Così è anche in Posizione di tiro, ultimo romanzo che l’autore vedrà pubblicato in vita e dove una trama tutto sommato non proprio originale trova però un contesto e un tono del tutto nuovi.

Posizione di tiro, del 1981, è un ‘ultimo romanzo’ anche perché dopo la sua uscita Manchette proverà a fare qualcosa di diverso, sempre attraverso il genere noir cercare di capire quello che è successo nel frattempo e rispondere alla domanda: «Come siamo arrivati a questo punto?».

Morirà prima. E a noi non resta che questo: “La posizione di tiro era perfetta. Il settore visivo abbracciava la rotonda e i primi duecento metri dall’avenue Montaigne. Maubert indietreggiò rapidamente, sfiorando il corpo allungato di Terrier e piazzandosi dietro di lui. Trascorse un intero minuto.

Quello che sembrava…non è!

E quel vento, “gelido, che proviene direttamente dall’Artico”, e che gira…non è semplice vendetta!

La posizione di tiro ‘couché‘ è allora proprio quella giusta per…salvarsi?

Martin Terrier ancora striscia pancia a terra in cerca della sua piccola preda.

 

 

 

«Noi non abbiamo una grande guerra nella nostra generazione, o una grande depressione, e invece sì, abbiamo una grande guerra dello spirito. Abbiamo una grande rivoluzione contro la cultura. La grande depressione è quella delle nostre vite. Abbiamo una depressione spirituale.»

Chuck Palahniuk, Fight Club (1996)

 

BICE  Ma se non fosse stato per loro…

LUDOVICO  Saresti capitata in un’altra famiglia.

Eduardo De Filippo, Io, l’erede

 

Gennaio – Marzo 2001: “Caro Gomma, come d’accordo ti spedisco i nastri su cui ho registrato il diario della Marcha por la Dignidad in Messico, dei momenti che l’hanno preceduta e seguita. Considerali un po’ come delle cartoline o delle lettere sonore di un viaggio che è iniziato assai prima della partenza in Chiapas, e forse non è ancora finito.

È il viaggio della vita, delle IDEE e degli IDEALI con cui si è cresciuti e che ci hanno formato.

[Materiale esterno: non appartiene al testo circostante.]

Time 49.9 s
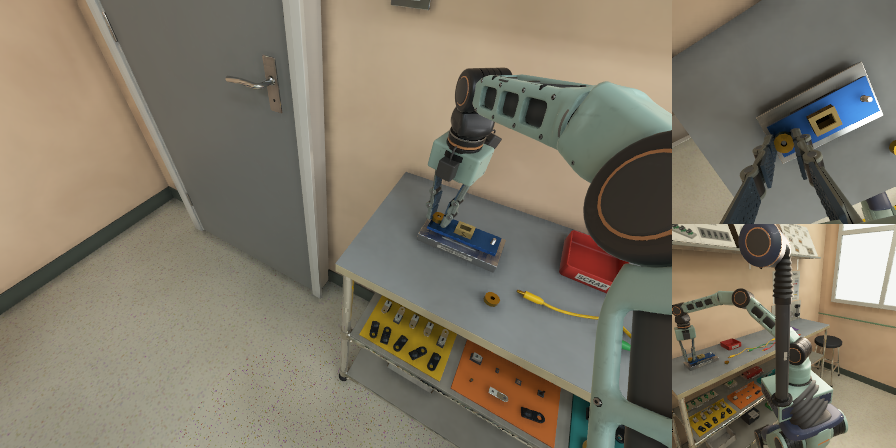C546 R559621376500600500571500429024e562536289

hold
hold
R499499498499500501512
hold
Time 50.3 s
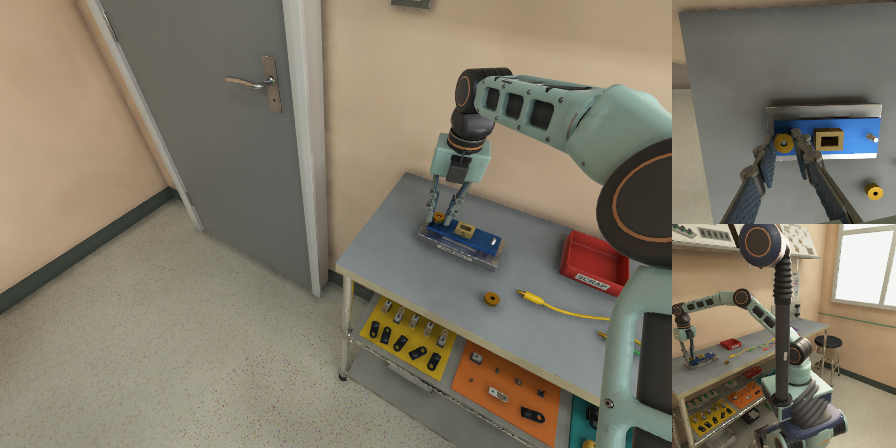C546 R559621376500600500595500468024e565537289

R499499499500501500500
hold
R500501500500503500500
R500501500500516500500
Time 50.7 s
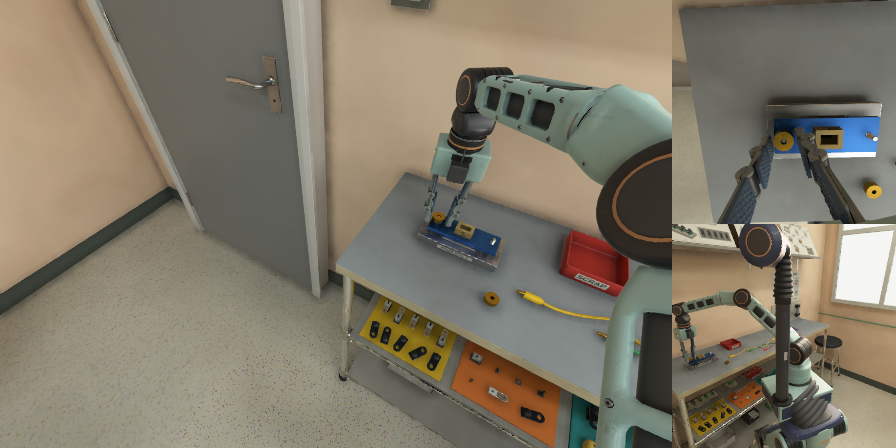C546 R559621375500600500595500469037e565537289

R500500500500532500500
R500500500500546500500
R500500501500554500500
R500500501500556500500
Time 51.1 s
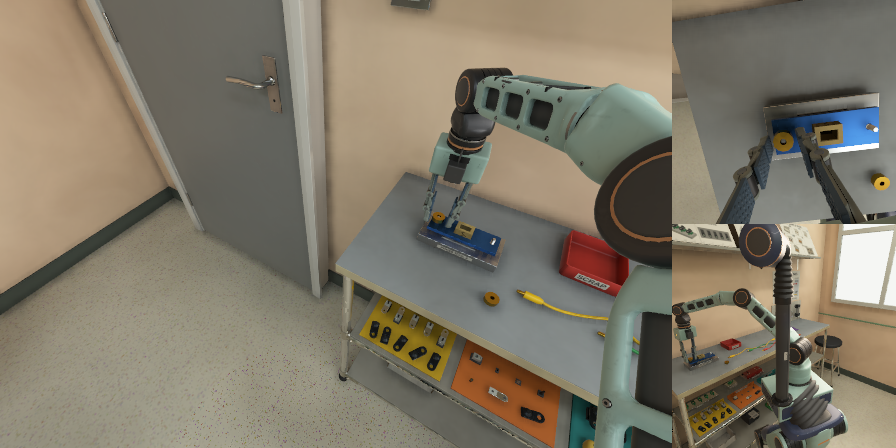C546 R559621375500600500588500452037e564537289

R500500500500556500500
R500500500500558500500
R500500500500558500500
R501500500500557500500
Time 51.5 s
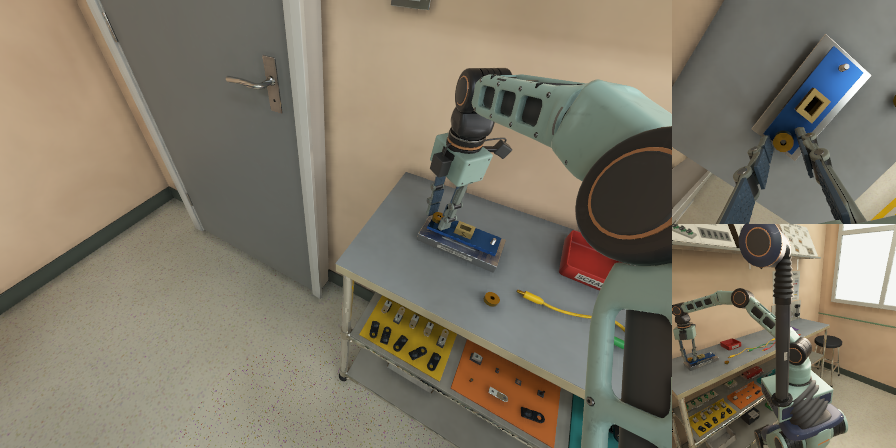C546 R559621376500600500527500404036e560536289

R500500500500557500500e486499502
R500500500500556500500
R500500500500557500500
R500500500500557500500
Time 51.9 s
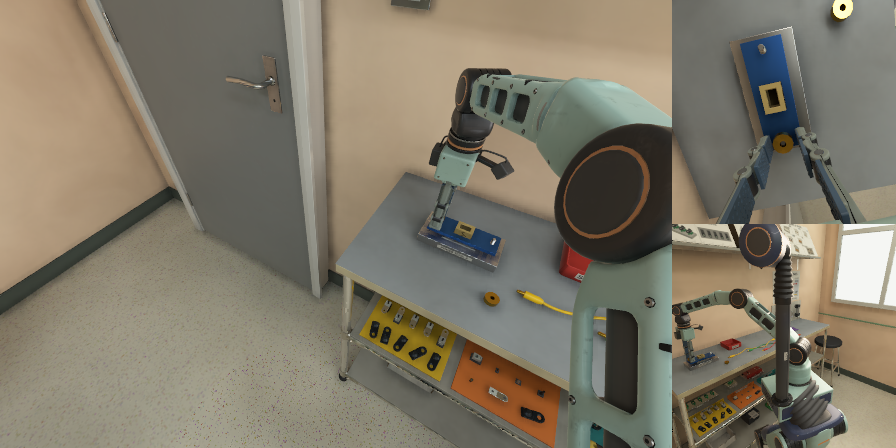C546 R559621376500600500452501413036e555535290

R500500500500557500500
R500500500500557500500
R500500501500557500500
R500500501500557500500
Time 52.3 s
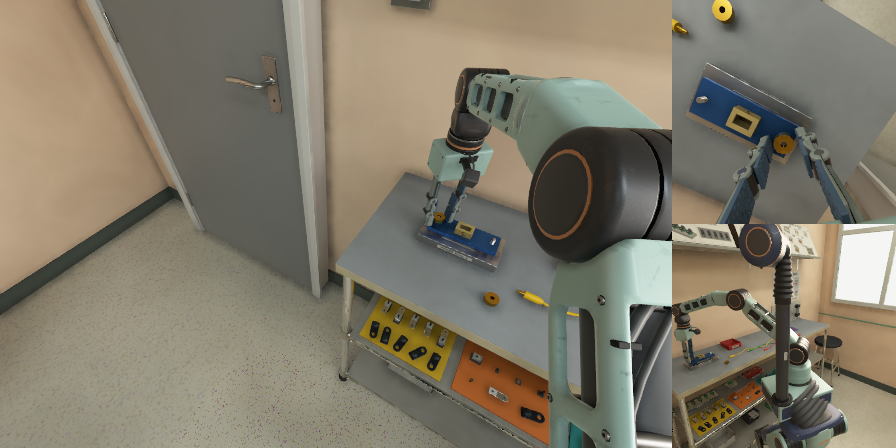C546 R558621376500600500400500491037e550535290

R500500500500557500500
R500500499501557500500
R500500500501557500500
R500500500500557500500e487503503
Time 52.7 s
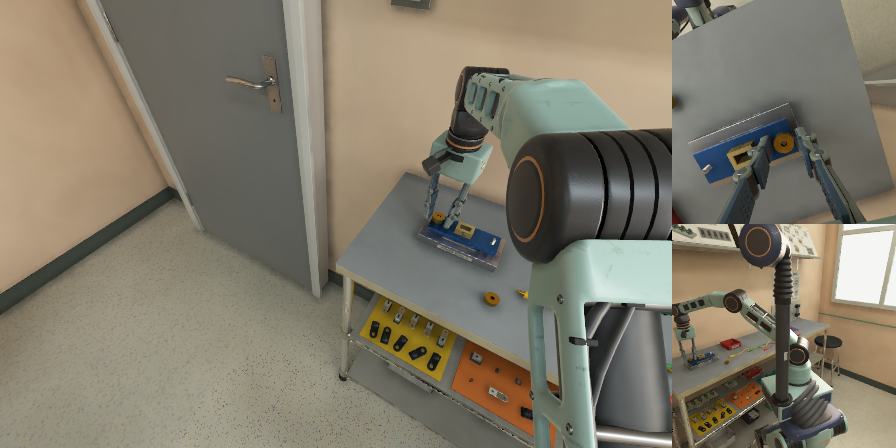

Per questo il suo inizio si colloca ben prima di una marcia. Fosse anche significativa come quella che nei primi mesi del 2001 ha attraversato gli stati del sud del Messico per raggiungere la capitale, sotto la guida dell’Esercito Zapatista di Liberazione Nazionale, in nome delle popolazioni indigene e della loro DIGNITÀ, parola destinata poi a segnare tutto questo primo ventennio del XXI secolo.

Un viaggio che, al contrario di quanto dice Persico, forse finisce proprio là, o qua. Con questo bel racconto, un po’ ingenuo ma a suo modo avventuroso, divertente e illuminante…FINO ALLA FINE.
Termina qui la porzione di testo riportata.